The FCC has released its order in the network neutrality proceeding. The 400-page decision (including 80 pages of dissents and just 8 pages of rules, 6 of which are devoted to enforcement and complaints) does not hold many surprises, but there are a few. We have summarized the whole order elsewhere, but wanted to point out some of the highlights and items that were not revealed before.

These are the key points in the order:

  • The rules apply only to “broadband Internet access service.” This services covers wired and wireless retail broadband, including Wi-Fi. It excludes dial-up; enterprise, VPN, hosting, data storage and backbone services; “specialized services” that do not provide a connection to the broader Internet; and convenience services like those provided at coffee shops, bookstores and colleges and universities.
  • The rules prohibit broadband Internet access service providers from blocking access to lawful content, applications and services and from blocking use of devices that are not harmful to the network; impairing or degrading Internet traffic based on content, applications, or services, or based on the customer’s use of a device that does not harm the network; paid prioritization of traffic and favoring traffic from any affiliate; and, in general, unreasonably interfering with or unnecessarily disadvantaging end users or edge providers in the use of Internet service.
  • ISPs will continue to be required to disclose the terms and conditions of the services they offer, including prices and speeds. They also will now be required to disclose promotional rates, data caps and allowances and packet loss, as well as to provide specific notification of network practices that are likely to significantly affect consumers’ use of the service.
  • Broadband Internet access service will be classified as a common carrier service, subject to many, but not all, of the rules that govern telephone services. The requirements that will apply include bans on unjust and unreasonable practices; customer privacy obligations in the Communications Act (but not the rules that implement those obligations); and accessibility for people with disabilities. The FCC will not set retail prices; require approval for entry into and exit from the market; apply truth-in-billing rules; or require ISPs to share their networks with competitors.
  • For the first time, the FCC will assert its authority over interconnection between ISPs and other providers. The FCC did not adopt any specific rules, but will address complaints filed against ISPs using the “unjust and unreasonable” practices standard it applies to common carrier services generally.

Some elements that had not been discussed before. They include the following:

  • Applying the ban on paid prioritization rule to affiliated entities: This rule may have an effect similar to the non-discrimination rule adopted in 2010, but it is not apparent whether the FCC intends it to cover practices that would have been allowed by that rule. This rule could affect how video on demand services can be offered.
  • Advisory opinions: The FCC had said that it would issue advisory opinions, but that they would not be binding precedent. The order explains that a company that obtains an advisory opinion can rely on it until the FCC withdraws the opinion, which will insulate companies that receive them from enforcement action.
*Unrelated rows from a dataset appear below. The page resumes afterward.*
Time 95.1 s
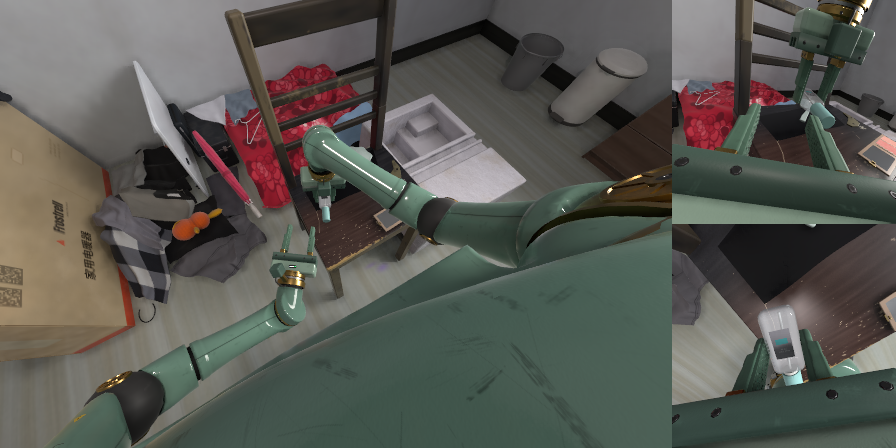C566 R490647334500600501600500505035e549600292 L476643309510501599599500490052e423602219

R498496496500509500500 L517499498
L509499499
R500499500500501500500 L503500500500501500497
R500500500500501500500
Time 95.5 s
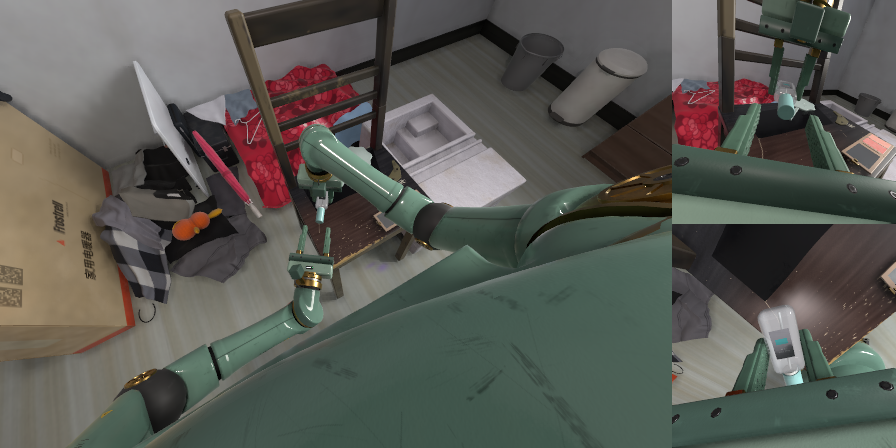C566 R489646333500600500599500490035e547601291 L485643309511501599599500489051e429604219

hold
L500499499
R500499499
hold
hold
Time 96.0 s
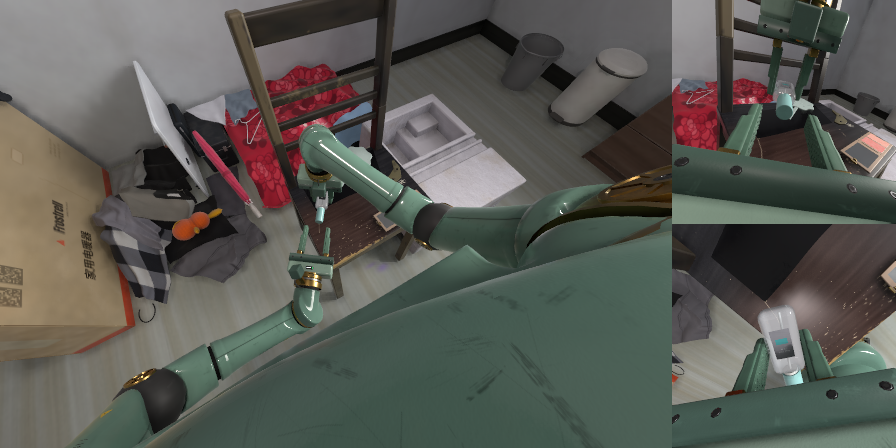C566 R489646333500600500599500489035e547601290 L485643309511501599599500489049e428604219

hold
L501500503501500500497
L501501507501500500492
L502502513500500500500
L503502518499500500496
This approach also may make it less likely that the FCC will issue advisory opinions without careful consideration, which will make them more useful to third parties.
  • Waivers of the paid priority rule: The FCC will consider requests for waiver of the paid priority rule, under standards described in the order. However, it does not appear that the FCC intends to grant many waivers.
  • Notice of network practices that could affect consumers’ use of Internet access service: This requirement was not mentioned when the FCC adopted the rules. It potentially could require customer-specific notices based on how the customer uses the service or simply require a description in the general notice that the ISP posts on its website, possibly describing the particular uses that could be affected. In either case, this rule will require ISPs to evaluate the specific impacts of new network management practices before they are implemented.

The long-running controversy around network neutrality shows no signs of abating. In fact, the dissenting Republican commissioners and the majority have continued to issue statements and press releases following the release of the order, and Congressional hearings focused on network neutrality will take place next week. Interconnection issues also are likely to continue to simmer, and it would not be a surprise if complaints about interconnection practices were filed at the FCC soon after the order becomes effective. In addition, the order sets up further action on at least three different questions, including whether small ISPs will be required to meet the new requirements for additional disclosures about their service; how to implement the privacy obligations created by the order; and whether ISPs ultimately will be required to contribute to the federal universal service fund. As a result, many questions will remain to be answered even after this order goes into effect.